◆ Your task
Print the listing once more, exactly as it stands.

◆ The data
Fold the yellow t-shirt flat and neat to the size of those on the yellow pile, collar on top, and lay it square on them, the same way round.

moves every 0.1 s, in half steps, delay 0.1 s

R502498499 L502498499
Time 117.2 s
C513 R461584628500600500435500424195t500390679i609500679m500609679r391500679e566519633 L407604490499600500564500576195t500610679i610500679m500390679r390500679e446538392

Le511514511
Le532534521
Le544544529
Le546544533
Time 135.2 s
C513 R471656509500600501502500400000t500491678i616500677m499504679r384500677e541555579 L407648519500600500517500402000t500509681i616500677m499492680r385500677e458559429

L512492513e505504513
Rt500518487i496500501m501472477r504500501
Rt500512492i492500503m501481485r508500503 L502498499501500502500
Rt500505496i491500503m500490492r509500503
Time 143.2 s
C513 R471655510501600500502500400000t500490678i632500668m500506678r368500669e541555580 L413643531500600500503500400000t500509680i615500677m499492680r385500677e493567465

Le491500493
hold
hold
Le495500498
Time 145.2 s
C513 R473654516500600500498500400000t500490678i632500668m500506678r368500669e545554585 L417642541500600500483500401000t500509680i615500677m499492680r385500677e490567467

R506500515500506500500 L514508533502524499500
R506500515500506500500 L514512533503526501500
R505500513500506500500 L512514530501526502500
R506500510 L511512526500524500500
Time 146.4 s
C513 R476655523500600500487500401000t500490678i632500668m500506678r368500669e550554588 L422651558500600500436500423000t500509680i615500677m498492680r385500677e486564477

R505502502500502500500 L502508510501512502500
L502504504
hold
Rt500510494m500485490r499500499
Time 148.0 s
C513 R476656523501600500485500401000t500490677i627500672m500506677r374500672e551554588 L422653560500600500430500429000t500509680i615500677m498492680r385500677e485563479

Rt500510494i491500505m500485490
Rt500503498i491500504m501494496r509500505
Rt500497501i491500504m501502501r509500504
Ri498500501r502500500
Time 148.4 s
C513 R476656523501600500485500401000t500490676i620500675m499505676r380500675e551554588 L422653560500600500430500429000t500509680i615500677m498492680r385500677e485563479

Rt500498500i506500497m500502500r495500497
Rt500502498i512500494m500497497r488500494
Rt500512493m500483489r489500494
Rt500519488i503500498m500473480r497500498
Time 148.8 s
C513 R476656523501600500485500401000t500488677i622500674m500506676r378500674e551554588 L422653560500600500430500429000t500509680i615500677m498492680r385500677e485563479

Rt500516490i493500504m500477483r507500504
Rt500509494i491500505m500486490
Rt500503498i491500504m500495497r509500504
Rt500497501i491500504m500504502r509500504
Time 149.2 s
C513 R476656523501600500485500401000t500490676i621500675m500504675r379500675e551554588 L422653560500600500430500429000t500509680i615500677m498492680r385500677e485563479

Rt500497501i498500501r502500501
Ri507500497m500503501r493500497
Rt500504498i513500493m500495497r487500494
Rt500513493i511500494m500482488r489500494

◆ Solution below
Fold the yellow t-shirt flat and neat to the size of those on the yellow pile, collar on top, and lay it square on them, the same way round.

moves every 0.1 s, in half steps, delay 0.1 s

R502498499 L502498499
Time 117.2 s
C513 R461584628500600500435500424195t500390679i609500679m500609679r391500679e566519633 L407604490499600500564500576195t500610679i610500679m500390679r390500679e446538392

Le511514511
Le532534521
Le544544529
Le546544533
Time 135.2 s
C513 R471656509500600501502500400000t500491678i616500677m499504679r384500677e541555579 L407648519500600500517500402000t500509681i616500677m499492680r385500677e458559429

L512492513e505504513
Rt500518487i496500501m501472477r504500501
Rt500512492i492500503m501481485r508500503 L502498499501500502500
Rt500505496i491500503m500490492r509500503
Time 143.2 s
C513 R471655510501600500502500400000t500490678i632500668m500506678r368500669e541555580 L413643531500600500503500400000t500509680i615500677m499492680r385500677e493567465

Le491500493
hold
hold
Le495500498
Time 145.2 s
C513 R473654516500600500498500400000t500490678i632500668m500506678r368500669e545554585 L417642541500600500483500401000t500509680i615500677m499492680r385500677e490567467

R506500515500506500500 L514508533502524499500
R506500515500506500500 L514512533503526501500
R505500513500506500500 L512514530501526502500
R506500510 L511512526500524500500
Time 146.4 s
C513 R476655523500600500487500401000t500490678i632500668m500506678r368500669e550554588 L422651558500600500436500423000t500509680i615500677m498492680r385500677e486564477

R505502502500502500500 L502508510501512502500
L502504504
hold
Rt500510494m500485490r499500499
Time 148.0 s
C513 R476656523501600500485500401000t500490677i627500672m500506677r374500672e551554588 L422653560500600500430500429000t500509680i615500677m498492680r385500677e485563479

Rt500510494i491500505m500485490
Rt500503498i491500504m501494496r509500505
Rt500497501i491500504m501502501r509500504
Ri498500501r502500500
Time 148.4 s
C513 R476656523501600500485500401000t500490676i620500675m499505676r380500675e551554588 L422653560500600500430500429000t500509680i615500677m498492680r385500677e485563479

Rt500498500i506500497m500502500r495500497
Rt500502498i512500494m500497497r488500494
Rt500512493m500483489r489500494
Rt500519488i503500498m500473480r497500498
Time 148.8 s
C513 R476656523501600500485500401000t500488677i622500674m500506676r378500674e551554588 L422653560500600500430500429000t500509680i615500677m498492680r385500677e485563479

Rt500516490i493500504m500477483r507500504
Rt500509494i491500505m500486490
Rt500503498i491500504m500495497r509500504
Rt500497501i491500504m500504502r509500504
Time 149.2 s
C513 R476656523501600500485500401000t500490676i621500675m500504675r379500675e551554588 L422653560500600500430500429000t500509680i615500677m498492680r385500677e485563479

Rt500497501i498500501r502500501
Ri507500497m500503501r493500497
Rt500504498i513500493m500495497r487500494
Rt500513493i511500494m500482488r489500494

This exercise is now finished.